OF THE SECURITIES EXCHANGE ACT OF 1934

 

Date of Report (Date of earliest event reported):  October 24, 2018

 

FIRST HAWAIIAN, INC.

(Exact Name of Registrant as Specified in Its Charter)

 

Delaware

(State or Other Jurisdiction of Incorporation)

 

001-14585

 

99-0156159

(Commission File Number)

 

(IRS Employer Identification No.)

 

999 Bishop St., 29th Floor
Honolulu, Hawaii

 

96813

(Address of Principal Executive Offices)

 

(Zip Code)

 

(808) 525-7000

(Registrant’s Telephone Number, Including Area Code)

 

Not Applicable

(Former Name or Former Address, if Changed Since Last Report)

 

Check the appropriate box below if the Form 8-K filing is intended to simultaneously satisfy the filing obligation of the registrant under any of the following provisions:

 

o                 Written communications pursuant to Rule 425 under the Securities Act (17 CFR 230.425)

 

o                  Soliciting material pursuant to Rule 14a-12 under the Exchange Act (17 CFR 240.14a-12)

 

o                 Pre-commencement communications pursuant to Rule 14d-2(b) under the Exchange Act (17 CFR 240.14d-2(b))

 

o                 Pre-commencement communications pursuant to Rule 13e-4(c) under the Exchange Act (17 CFR 240.13e-4(c))

 

 Indicate by check mark whether the registrant is an emerging growth company as defined in Rule 405 of the Securities Act of 1933 (§230.405 of this chapter) or Rule 12b-2 of the Securities Exchange Act of 1934 (§240.12b-2 of this chapter).

 

Emerging growth company o

 

If an emerging growth company, indicate by check mark if the registrant has elected not to use the extended transition period for complying with any new or revised financial accounting standards provided pursuant to Section 13(a) of the Exchange Act.  o

 

 

 


 

Item 5.02                      Departure of Directors or Certain Officers; Appointment of Certain Officers; Compensatory Arrangements of Certain Officers.

 

(d)                                 On October 24, 2018, the Board of Directors (the “Board”) of First Hawaiian, Inc. (the “Company”) appointed C. Scott Wo as a director of the Company to fill the vacancy created upon the September 10, 2018 resignation of Mr. J. Michael Shepherd from the Board, to serve until the Company’s 2019 annual meeting of stockholders or until his successor is elected and qualified.
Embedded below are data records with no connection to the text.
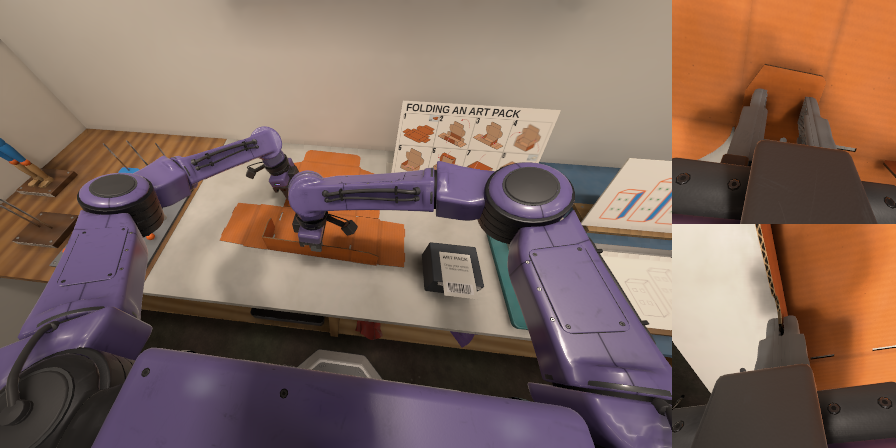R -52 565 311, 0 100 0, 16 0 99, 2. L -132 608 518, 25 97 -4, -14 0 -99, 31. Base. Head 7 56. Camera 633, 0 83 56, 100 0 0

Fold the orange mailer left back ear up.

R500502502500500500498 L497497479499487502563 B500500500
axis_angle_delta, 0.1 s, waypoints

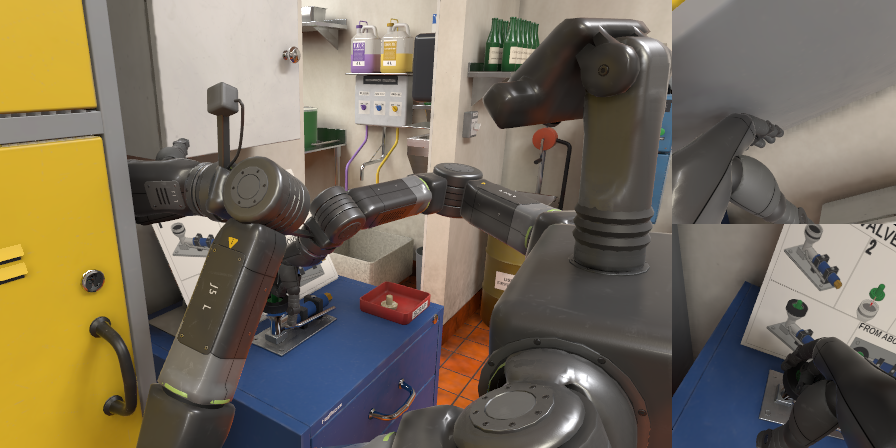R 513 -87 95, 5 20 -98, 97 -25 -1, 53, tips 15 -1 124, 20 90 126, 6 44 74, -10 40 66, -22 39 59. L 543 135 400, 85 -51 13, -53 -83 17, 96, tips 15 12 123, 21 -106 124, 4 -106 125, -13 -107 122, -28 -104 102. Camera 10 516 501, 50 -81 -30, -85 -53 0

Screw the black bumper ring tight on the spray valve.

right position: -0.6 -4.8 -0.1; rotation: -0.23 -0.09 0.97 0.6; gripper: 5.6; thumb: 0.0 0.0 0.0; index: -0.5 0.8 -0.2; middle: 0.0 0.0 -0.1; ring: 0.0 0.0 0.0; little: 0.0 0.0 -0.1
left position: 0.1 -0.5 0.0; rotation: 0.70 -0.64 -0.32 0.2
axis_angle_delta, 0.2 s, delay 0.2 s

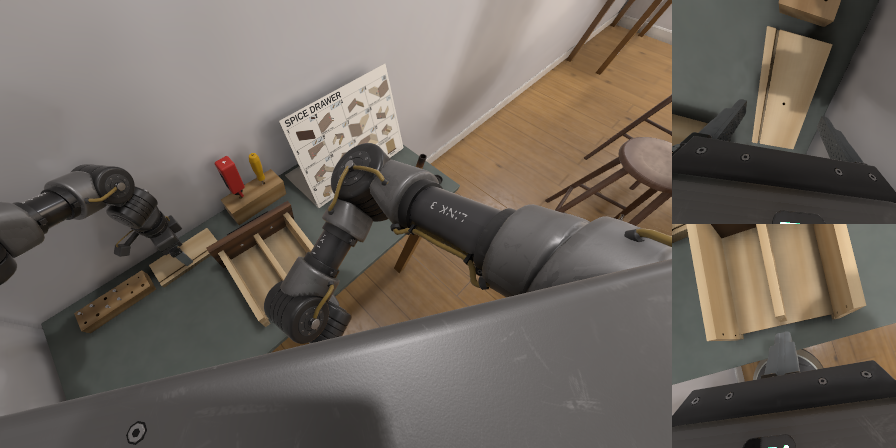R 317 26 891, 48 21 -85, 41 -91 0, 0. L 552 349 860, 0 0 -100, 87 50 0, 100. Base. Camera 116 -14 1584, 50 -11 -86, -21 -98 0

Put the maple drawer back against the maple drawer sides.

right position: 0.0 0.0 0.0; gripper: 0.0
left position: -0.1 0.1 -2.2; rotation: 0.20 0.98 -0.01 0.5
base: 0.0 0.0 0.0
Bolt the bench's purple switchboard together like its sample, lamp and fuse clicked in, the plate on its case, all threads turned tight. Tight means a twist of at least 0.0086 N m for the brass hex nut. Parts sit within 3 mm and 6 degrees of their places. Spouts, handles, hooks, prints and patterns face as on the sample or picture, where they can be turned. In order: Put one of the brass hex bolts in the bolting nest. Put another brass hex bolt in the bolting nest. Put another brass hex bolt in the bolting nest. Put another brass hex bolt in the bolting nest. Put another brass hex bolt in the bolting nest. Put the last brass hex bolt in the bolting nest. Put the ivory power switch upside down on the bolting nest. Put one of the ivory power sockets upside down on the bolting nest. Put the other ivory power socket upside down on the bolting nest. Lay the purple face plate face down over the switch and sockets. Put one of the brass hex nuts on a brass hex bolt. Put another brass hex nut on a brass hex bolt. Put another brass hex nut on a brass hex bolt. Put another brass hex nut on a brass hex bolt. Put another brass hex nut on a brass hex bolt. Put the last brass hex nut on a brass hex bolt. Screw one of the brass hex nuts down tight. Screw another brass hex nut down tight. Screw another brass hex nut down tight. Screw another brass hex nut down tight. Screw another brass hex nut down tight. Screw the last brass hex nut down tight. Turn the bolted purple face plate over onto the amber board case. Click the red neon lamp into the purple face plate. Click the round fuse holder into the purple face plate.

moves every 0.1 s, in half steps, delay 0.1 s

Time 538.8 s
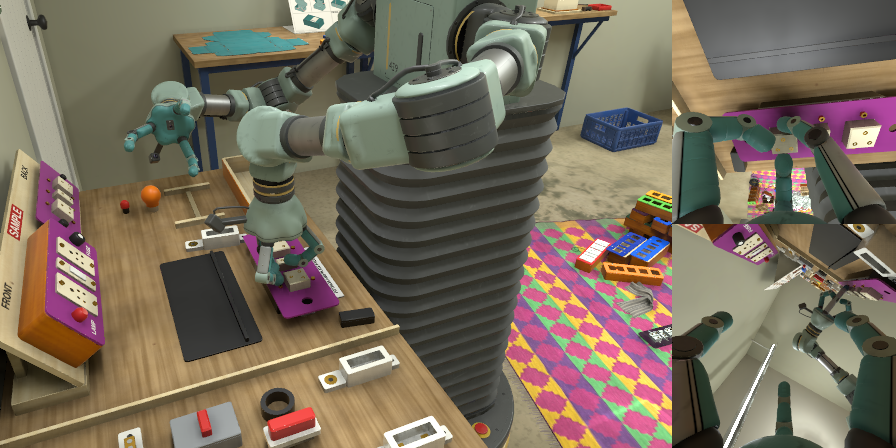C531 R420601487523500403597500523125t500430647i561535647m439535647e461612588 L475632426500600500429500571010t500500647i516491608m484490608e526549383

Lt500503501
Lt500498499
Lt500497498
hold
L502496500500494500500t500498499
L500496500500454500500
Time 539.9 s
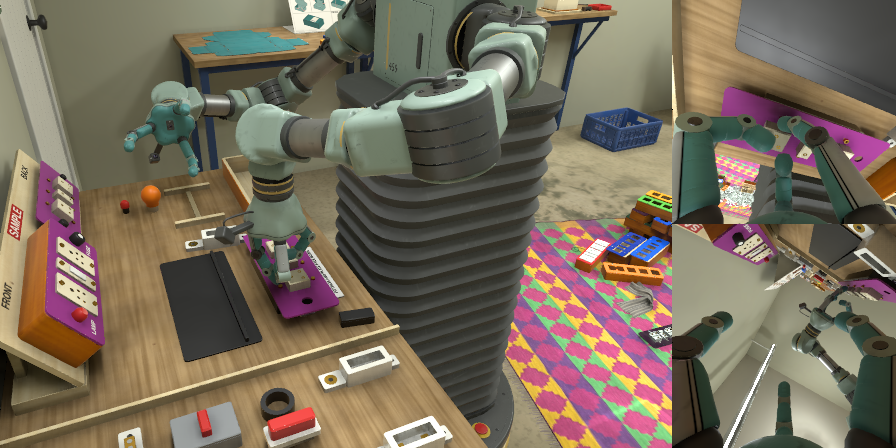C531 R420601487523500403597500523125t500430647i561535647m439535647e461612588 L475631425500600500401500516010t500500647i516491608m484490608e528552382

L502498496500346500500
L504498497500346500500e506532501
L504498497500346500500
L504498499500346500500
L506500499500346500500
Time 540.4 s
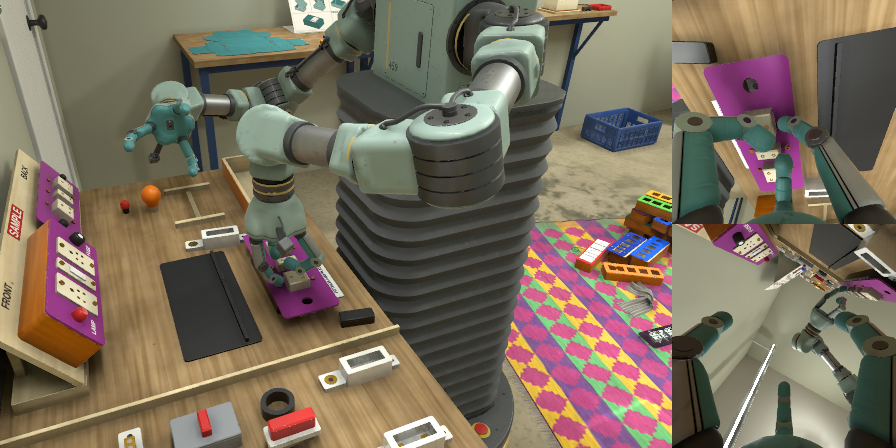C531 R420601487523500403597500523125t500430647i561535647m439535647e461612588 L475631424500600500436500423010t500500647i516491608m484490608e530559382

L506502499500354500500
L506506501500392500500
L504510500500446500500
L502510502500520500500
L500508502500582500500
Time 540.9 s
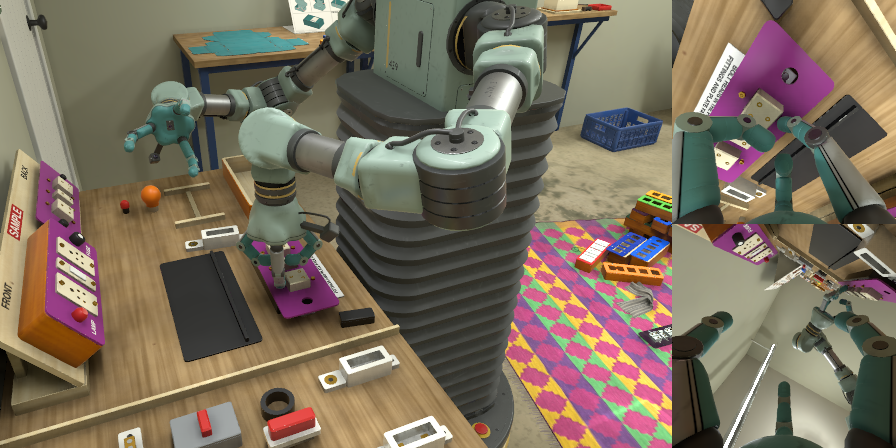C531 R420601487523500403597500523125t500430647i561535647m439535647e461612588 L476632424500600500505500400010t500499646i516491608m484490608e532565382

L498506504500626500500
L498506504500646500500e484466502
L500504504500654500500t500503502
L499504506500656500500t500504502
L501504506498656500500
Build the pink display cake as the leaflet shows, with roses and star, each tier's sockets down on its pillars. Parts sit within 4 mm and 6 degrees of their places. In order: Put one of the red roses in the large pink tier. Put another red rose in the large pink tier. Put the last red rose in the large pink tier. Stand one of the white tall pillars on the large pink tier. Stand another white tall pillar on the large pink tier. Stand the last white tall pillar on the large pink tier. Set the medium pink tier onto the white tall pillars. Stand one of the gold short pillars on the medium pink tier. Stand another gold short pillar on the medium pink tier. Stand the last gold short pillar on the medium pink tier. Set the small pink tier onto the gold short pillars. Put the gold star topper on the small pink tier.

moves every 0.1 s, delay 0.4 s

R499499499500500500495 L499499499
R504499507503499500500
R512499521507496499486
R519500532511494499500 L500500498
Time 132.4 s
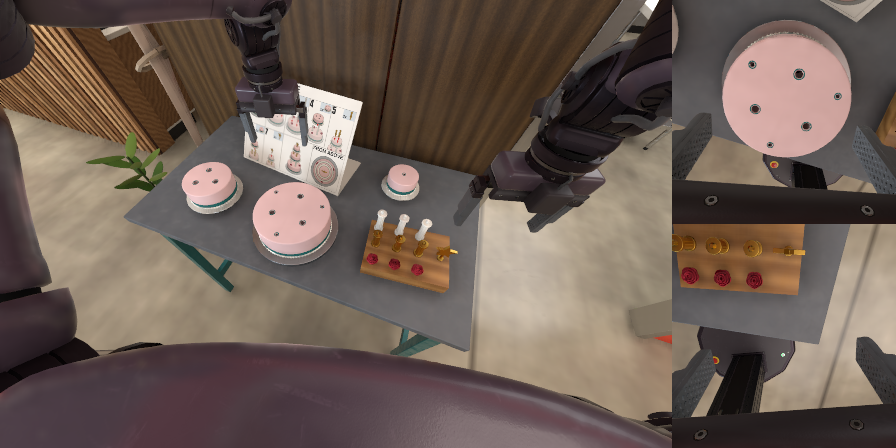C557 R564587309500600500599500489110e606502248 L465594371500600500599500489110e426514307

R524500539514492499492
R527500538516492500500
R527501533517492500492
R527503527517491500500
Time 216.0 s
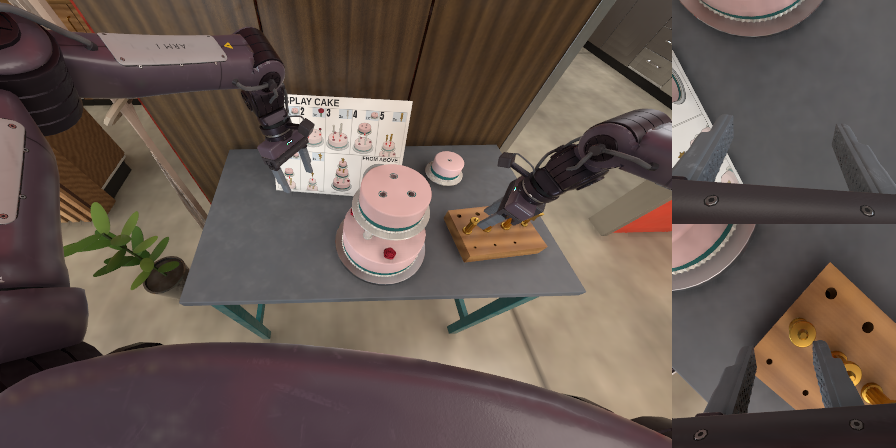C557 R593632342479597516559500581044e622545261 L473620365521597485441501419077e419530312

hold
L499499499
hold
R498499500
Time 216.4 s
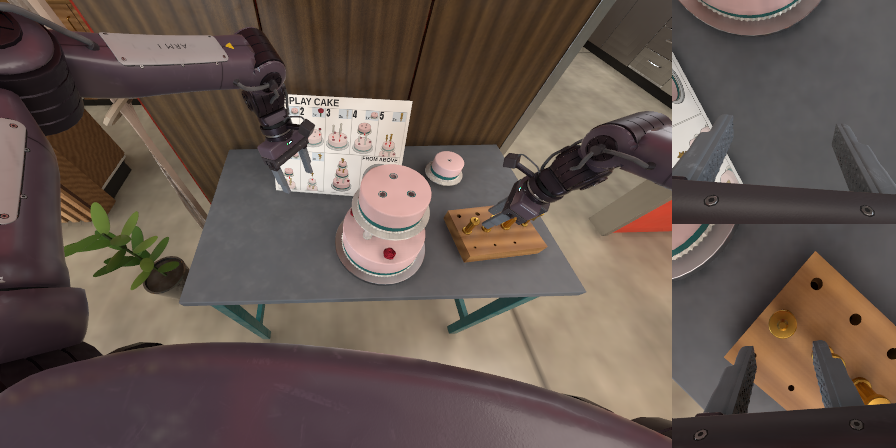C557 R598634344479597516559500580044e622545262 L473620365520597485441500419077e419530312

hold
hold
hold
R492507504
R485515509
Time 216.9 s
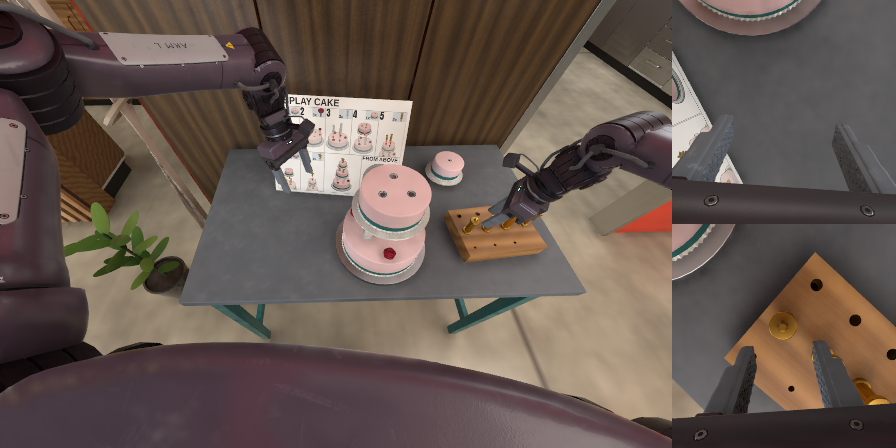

In addition, the Board appointed Mr. Wo to serve on the Board’s Audit Committee and Risk Committee.

 

In connection with his appointment, and pursuant to the Company’s compensation policy for non-employee directors, Mr. Wo will be granted a one-time award of restricted stock units with a value of $27,575, which will vest on the first anniversary of the date of grant, and will also receive our standard non-employee director compensation.

 

C. Scott Wo, age 53, is an owner/executive of C.S. Wo & Sons, Ltd., his family’s home furnishings enterprise founded in 1909, a Partner/Manager of Kunia Country Farms, one of the largest aquaponics farms in the State of Hawaii, and an Adjunct Professor of Management at Columbia Business School in New York City.  He currently serves as Investment Committee Chair for the University of Hawaii Foundation, Finance Committee Chair for the Queen’s Health System, Finance Committee Chair for the Takitani Foundation and as a director for the Aloha United Way and the American Red Cross Hawaii State Chapter.  Dr. Wo holds a bachelor’s degree in Economics from the Wharton School at the University of Pennsylvania, an M.B.A. from the Columbia Business School at Columbia University and a Ph.D. in Finance from the Anderson School at UCLA.

 

Certain businesses in which Mr. Wo has a material interest, specifically C.S. Wo & Sons, Ltd. and Kunia Country Farms, have loans that were made by First Hawaiian Bank in the ordinary course of business; on substantially the same terms, including interest rates and collateral, as those prevailing at the time for comparable loans with persons not related to the lender; and that did not involve more than the normal risk of collectibility or present other unfavorable features.

 

Other than as set forth above, the Company has not entered into any transactions with Mr. Wo identified in Item 404(a) of Regulation S-K and he will not be employed by the Company.  Mr. Wo was not elected pursuant to an arrangement or understanding between him and any other person.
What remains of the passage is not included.